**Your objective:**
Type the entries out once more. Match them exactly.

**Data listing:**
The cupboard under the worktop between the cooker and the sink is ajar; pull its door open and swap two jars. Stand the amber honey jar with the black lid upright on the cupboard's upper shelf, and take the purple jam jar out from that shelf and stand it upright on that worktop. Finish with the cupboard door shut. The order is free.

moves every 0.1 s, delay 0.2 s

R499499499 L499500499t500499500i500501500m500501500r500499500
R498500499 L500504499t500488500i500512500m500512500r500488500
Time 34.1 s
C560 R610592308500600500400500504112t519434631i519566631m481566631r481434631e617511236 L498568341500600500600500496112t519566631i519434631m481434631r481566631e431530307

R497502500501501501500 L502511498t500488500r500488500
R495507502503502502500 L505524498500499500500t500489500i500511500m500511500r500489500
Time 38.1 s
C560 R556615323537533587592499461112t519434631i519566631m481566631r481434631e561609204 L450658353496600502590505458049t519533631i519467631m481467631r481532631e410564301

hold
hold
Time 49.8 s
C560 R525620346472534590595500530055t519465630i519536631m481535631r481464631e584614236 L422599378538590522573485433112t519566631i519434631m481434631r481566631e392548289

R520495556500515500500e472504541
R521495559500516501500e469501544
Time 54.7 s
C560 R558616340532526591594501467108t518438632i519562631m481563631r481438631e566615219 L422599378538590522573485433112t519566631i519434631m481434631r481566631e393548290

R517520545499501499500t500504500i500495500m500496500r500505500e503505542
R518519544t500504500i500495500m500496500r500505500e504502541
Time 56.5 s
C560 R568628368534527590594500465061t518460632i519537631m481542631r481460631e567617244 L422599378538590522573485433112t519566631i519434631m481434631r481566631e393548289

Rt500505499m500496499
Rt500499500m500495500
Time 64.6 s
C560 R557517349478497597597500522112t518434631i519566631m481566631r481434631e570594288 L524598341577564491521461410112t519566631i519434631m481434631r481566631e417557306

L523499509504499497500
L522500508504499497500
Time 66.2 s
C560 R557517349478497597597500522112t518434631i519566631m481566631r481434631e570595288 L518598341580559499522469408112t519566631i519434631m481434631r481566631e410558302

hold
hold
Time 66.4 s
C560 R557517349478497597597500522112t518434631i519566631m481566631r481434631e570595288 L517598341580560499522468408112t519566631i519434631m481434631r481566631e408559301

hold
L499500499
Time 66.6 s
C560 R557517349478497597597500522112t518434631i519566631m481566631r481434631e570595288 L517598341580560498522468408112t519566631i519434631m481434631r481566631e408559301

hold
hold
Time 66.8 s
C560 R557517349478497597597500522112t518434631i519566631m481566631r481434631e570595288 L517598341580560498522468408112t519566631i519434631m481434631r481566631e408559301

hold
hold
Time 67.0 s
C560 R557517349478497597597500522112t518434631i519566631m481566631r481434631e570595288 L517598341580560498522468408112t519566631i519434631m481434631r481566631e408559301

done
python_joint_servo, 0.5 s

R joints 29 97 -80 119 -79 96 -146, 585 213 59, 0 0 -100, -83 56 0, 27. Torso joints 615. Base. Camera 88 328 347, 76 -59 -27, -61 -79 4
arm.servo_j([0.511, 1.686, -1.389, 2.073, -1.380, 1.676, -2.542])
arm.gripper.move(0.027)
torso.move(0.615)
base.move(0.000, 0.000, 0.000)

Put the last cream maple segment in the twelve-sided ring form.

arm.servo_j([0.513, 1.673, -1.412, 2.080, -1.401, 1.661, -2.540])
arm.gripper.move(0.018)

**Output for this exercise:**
The cupboard under the worktop between the cooker and the sink is ajar; pull its door open and swap two jars. Stand the amber honey jar with the black lid upright on the cupboard's upper shelf, and take the purple jam jar out from that shelf and stand it upright on that worktop. Finish with the cupboard door shut. The order is free.

moves every 0.1 s, delay 0.2 s

R499499499 L499500499t500499500i500501500m500501500r500499500
R498500499 L500504499t500488500i500512500m500512500r500488500
Time 34.1 s
C560 R610592308500600500400500504112t519434631i519566631m481566631r481434631e617511236 L498568341500600500600500496112t519566631i519434631m481434631r481566631e431530307

R497502500501501501500 L502511498t500488500r500488500
R495507502503502502500 L505524498500499500500t500489500i500511500m500511500r500489500
Time 38.1 s
C560 R556615323537533587592499461112t519434631i519566631m481566631r481434631e561609204 L450658353496600502590505458049t519533631i519467631m481467631r481532631e410564301

hold
hold
Time 49.8 s
C560 R525620346472534590595500530055t519465630i519536631m481535631r481464631e584614236 L422599378538590522573485433112t519566631i519434631m481434631r481566631e392548289

R520495556500515500500e472504541
R521495559500516501500e469501544
Time 54.7 s
C560 R558616340532526591594501467108t518438632i519562631m481563631r481438631e566615219 L422599378538590522573485433112t519566631i519434631m481434631r481566631e393548290

R517520545499501499500t500504500i500495500m500496500r500505500e503505542
R518519544t500504500i500495500m500496500r500505500e504502541
Time 56.5 s
C560 R568628368534527590594500465061t518460632i519537631m481542631r481460631e567617244 L422599378538590522573485433112t519566631i519434631m481434631r481566631e393548289

Rt500505499m500496499
Rt500499500m500495500
Time 64.6 s
C560 R557517349478497597597500522112t518434631i519566631m481566631r481434631e570594288 L524598341577564491521461410112t519566631i519434631m481434631r481566631e417557306

L523499509504499497500
L522500508504499497500
Time 66.2 s
C560 R557517349478497597597500522112t518434631i519566631m481566631r481434631e570595288 L518598341580559499522469408112t519566631i519434631m481434631r481566631e410558302

hold
hold
Time 66.4 s
C560 R557517349478497597597500522112t518434631i519566631m481566631r481434631e570595288 L517598341580560499522468408112t519566631i519434631m481434631r481566631e408559301

hold
L499500499
Time 66.6 s
C560 R557517349478497597597500522112t518434631i519566631m481566631r481434631e570595288 L517598341580560498522468408112t519566631i519434631m481434631r481566631e408559301

hold
hold
Time 66.8 s
C560 R557517349478497597597500522112t518434631i519566631m481566631r481434631e570595288 L517598341580560498522468408112t519566631i519434631m481434631r481566631e408559301

hold
hold
Time 67.0 s
C560 R557517349478497597597500522112t518434631i519566631m481566631r481434631e570595288 L517598341580560498522468408112t519566631i519434631m481434631r481566631e408559301

done
python_joint_servo, 0.5 s

R joints 29 97 -80 119 -79 96 -146, 585 213 59, 0 0 -100, -83 56 0, 27. Torso joints 615. Base. Camera 88 328 347, 76 -59 -27, -61 -79 4
arm.servo_j([0.511, 1.686, -1.389, 2.073, -1.380, 1.676, -2.542])
arm.gripper.move(0.027)
torso.move(0.615)
base.move(0.000, 0.000, 0.000)

Put the last cream maple segment in the twelve-sided ring form.

arm.servo_j([0.513, 1.673, -1.412, 2.080, -1.401, 1.661, -2.540])
arm.gripper.move(0.018)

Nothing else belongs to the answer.